Yes. The TZ370 natively supports Secure SD-WAN with application-aware traffic steering, allowing you to route Microsoft 365 traffic over a low-latency broadband link while sending backup traffic over MPLS. The Gen 7 architecture also handles link bonding and failover seamlessly, though the one-year bundled Advanced Protection Suite will require renewal to maintain full features.
How does the Glovary N150 mini PC compare to a dedicated FortiGate for inspection performance?
The Glovary N150 relies on CPU cycles for all inspection — Suricata, Snort, or Zenarmor — because it lacks dedicated ASICs or NP6/7 processors found in FortiGate appliances. For a 500 Mbps internet connection, the N150 handles OPNsense with basic IDS/IPS. Above 1 Gbps with full DPI, a dedicated FortiGate or SonicWall will maintain consistent throughput while the mini PC will hit CPU saturation.

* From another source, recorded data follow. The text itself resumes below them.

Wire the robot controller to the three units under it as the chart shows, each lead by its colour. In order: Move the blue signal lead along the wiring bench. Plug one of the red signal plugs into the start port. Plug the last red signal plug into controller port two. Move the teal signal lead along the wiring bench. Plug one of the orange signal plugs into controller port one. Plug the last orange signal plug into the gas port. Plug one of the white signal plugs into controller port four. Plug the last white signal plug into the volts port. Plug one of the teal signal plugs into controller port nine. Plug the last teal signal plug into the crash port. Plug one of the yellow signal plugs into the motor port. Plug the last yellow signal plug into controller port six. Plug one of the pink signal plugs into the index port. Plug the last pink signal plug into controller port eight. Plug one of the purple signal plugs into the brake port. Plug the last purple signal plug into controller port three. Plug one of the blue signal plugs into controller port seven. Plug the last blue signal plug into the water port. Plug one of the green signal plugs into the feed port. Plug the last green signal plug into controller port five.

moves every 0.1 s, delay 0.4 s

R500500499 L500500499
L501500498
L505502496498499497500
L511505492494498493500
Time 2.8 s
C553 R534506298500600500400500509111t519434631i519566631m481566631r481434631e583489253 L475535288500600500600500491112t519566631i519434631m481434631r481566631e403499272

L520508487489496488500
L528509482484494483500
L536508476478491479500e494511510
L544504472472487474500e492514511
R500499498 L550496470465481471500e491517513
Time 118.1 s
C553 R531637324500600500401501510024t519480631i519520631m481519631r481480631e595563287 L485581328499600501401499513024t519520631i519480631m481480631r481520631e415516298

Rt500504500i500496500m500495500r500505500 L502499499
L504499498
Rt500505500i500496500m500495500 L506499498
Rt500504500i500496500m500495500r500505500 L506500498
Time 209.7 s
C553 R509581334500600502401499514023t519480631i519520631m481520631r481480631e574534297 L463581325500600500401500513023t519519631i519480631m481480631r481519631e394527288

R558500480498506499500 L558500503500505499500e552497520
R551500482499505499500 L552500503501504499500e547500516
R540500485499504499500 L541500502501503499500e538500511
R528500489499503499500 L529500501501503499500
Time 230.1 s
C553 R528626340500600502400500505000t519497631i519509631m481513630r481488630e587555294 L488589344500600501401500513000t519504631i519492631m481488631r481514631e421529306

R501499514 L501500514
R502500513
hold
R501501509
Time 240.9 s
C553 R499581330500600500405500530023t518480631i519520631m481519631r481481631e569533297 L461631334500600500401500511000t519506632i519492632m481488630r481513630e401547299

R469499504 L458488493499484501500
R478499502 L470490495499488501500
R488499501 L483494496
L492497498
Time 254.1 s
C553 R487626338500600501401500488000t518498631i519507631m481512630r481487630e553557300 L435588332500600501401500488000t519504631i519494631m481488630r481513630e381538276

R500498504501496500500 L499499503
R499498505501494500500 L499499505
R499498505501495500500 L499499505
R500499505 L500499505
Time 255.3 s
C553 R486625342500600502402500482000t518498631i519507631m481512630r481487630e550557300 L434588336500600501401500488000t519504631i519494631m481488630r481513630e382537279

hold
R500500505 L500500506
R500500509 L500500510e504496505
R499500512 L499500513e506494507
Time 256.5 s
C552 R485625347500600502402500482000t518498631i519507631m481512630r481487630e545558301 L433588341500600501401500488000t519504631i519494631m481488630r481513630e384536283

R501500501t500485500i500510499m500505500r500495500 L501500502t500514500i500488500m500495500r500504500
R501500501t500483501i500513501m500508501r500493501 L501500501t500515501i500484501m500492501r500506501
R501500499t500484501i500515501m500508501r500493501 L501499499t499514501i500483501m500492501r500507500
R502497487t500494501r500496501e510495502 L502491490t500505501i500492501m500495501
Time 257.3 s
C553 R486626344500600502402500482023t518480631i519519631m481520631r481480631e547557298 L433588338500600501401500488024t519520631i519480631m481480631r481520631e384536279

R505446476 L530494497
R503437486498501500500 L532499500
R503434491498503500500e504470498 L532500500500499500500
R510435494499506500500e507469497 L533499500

Final Thoughts: The Verdict

For most users, the enterprise firewall winner is the FortiGate-80F because it balances integrated Wi-Fi 6, eight copper ports with SFP uplink capability, and mature SD-WAN features in a fanless form factor that fits a branch office or mid-size company. If you want a multi-year subscription that eliminates renewal risk, grab the FortiGate-60F 36-Month UTP Bundle. And if you need a custom software-defined stack with six independent 2.5GbE interfaces, nothing beats the Glovary N150 Firewall Mini PC.